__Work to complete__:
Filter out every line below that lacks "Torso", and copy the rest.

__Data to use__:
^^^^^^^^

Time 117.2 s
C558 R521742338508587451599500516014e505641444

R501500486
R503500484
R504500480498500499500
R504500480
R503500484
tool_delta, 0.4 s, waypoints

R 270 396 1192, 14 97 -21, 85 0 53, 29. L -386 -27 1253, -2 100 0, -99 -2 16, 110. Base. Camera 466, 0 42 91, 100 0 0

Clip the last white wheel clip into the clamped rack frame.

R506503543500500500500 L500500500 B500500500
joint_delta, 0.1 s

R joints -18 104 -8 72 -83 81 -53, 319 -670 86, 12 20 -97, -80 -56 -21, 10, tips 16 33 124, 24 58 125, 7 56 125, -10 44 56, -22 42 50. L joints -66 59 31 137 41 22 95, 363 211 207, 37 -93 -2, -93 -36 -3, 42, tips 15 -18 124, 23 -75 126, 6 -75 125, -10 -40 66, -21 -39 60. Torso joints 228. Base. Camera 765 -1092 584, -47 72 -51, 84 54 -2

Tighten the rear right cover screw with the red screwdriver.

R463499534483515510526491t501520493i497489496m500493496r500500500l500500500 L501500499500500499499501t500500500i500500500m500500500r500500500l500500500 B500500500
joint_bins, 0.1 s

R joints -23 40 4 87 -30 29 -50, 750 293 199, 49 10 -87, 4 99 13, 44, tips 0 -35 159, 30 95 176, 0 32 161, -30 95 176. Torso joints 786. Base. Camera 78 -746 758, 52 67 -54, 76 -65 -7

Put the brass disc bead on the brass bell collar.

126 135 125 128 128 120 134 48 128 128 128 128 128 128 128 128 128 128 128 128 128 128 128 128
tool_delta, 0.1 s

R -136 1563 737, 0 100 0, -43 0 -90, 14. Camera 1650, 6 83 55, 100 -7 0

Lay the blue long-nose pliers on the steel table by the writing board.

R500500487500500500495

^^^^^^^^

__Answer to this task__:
R joints -18 104 -8 72 -83 81 -53, 319 -670 86, 12 20 -97, -80 -56 -21, 10, tips 16 33 124, 24 58 125, 7 56 125, -10 44 56, -22 42 50. L joints -66 59 31 137 41 22 95, 363 211 207, 37 -93 -2, -93 -36 -3, 42, tips 15 -18 124, 23 -75 126, 6 -75 125, -10 -40 66, -21 -39 60. Torso joints 228. Base. Camera 765 -1092 584, -47 72 -51, 84 54 -2
R joints -23 40 4 87 -30 29 -50, 750 293 199, 49 10 -87, 4 99 13, 44, tips 0 -35 159, 30 95 176, 0 32 161, -30 95 176. Torso joints 786. Base. Camera 78 -746 758, 52 67 -54, 76 -65 -7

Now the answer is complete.